BUS-TRUCK
Menteri Koordinator Bidang Infrastruktur dan Pengembangan Kewilayahan Agus Harimurti Yudhoyono (AHY) menjelaskan bahwa pemerintah berkomitmen untuk mempercepat proses electrifikasi transportasi, dengan fokus pada peningkatan produksi truk ramah lingkungan guna menekan tingkat pencemaran udara.
AHY mengatakan bahwa proyek listrifikasi transportasi di Jakarta berjalan dengan cepat, terutama untuk sepeda motor, mobil, serta armada Bus Transjakarta.
“Kami telah membuat peningkatan signifikan bagi sepeda motor, mobil, dan bus di Jakarta; TransJakarta yang memiliki 300 bus tersebut kini sudah berfungsi dengan baik dan tersedia,” ujarnya pada acara Clean Air Forum di Jakarta, minggu ini (27/5).

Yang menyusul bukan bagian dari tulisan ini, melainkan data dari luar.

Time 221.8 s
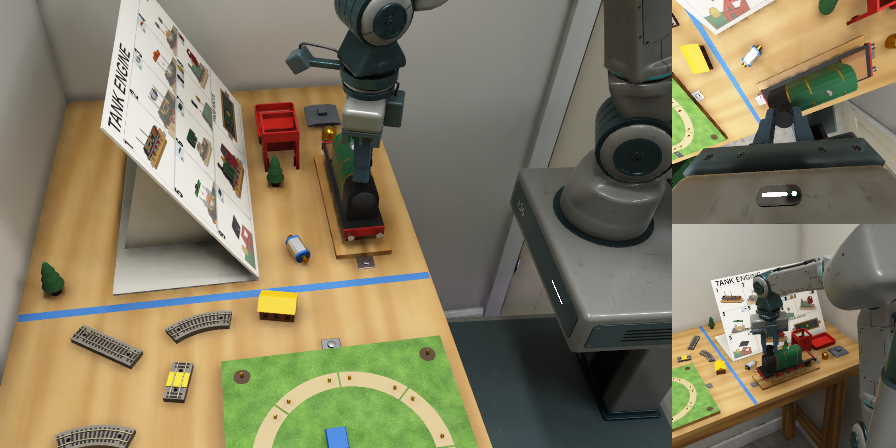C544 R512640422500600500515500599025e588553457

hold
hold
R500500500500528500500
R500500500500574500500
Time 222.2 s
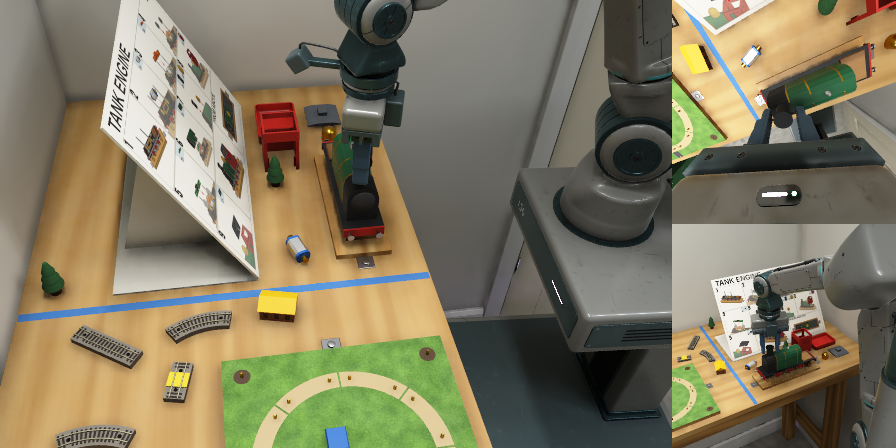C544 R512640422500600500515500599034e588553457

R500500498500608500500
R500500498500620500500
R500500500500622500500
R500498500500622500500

Namun, AHY mengakui pula bahwa usaha untuk mentransformasi truk pengangkut barang dari menggunakan bahan bakar solar menjadi listrik masih tergolong biayanya tinggi.
Di samping itu, AHY juga menekankan permasalahan truk dengan dimensi melebihi batas dan beban berlebihan (ODOL). Dia menyebutkan bahwa pihak pemerintah saat ini tengah giat dalam usaha untuk membasmi praktek ODOL sebab akibatnya sungguh sangat merugikan.
Ancaman utama yang dibahas berkaitan dengan keselamatan; ODOL ternyata memicu berbagai kecelakaan lalu lintas. Di samping itu, tindakan tersebut juga mengakibatkan kerusakan jalan yang signifikan.
Meskipun demikian, setiap tahunnya, pemerintah menyisihkan dana sebesar Rp 41 triliun guna perawatan jalan yang Rusak dan Berlubang.
Dia mengatakan bahwa apabila truk-truk ODOL ini dapat dihapuskan, maka dana perbaikan jalan yang rusak tersebut bisa dipergunakan untuk mendanai program konversi kendaraan dari bahan bakar fosil ke energi listrik.
“Padahal uang senilai Rp 41 triliun dapat digunakan untuk apa saja? Jika kita bersedia mengeluarkan biaya untuk perbaikan jalan, sebenarnya kita harus memiliki sumber daya yang cukup untuk melaksanakan konversi, perbaikan, atau penerapan aturan dengan lebih tegas,” ungkap AHY menurut kutipan dari Antara.
Acara Clean Air Forum diadakan oleh organisasi penelitian, Systemiq, bersama ITB serta sejumlah stakeholder utama termasuk pihak pemerintahan, institusi pengkaji kebijakan, komunitas non-pemerintah, LSM, perusahaan, dan dunia usaha. Mereka meluncurkan beberapa hasil signifikan terkait kondisi udara di Jakarta.
Laporan inventarisasi emisi untuk tahun 2023 menunjukkan bahwa penyebab primer dari pencemar udara di Jakarta berasal dari sektor transportasi, aktivitas industri, pembangkit tenaga listrik, pembakaran limbah, serta proyek konstruksi.
Transportasi merupakan penyumbang utama, memberikan kontribusi sebanyak 65 persen dari total emisi NOX, 90 persen dari emisi CO, serta 61 persen dari partikel PM2.5.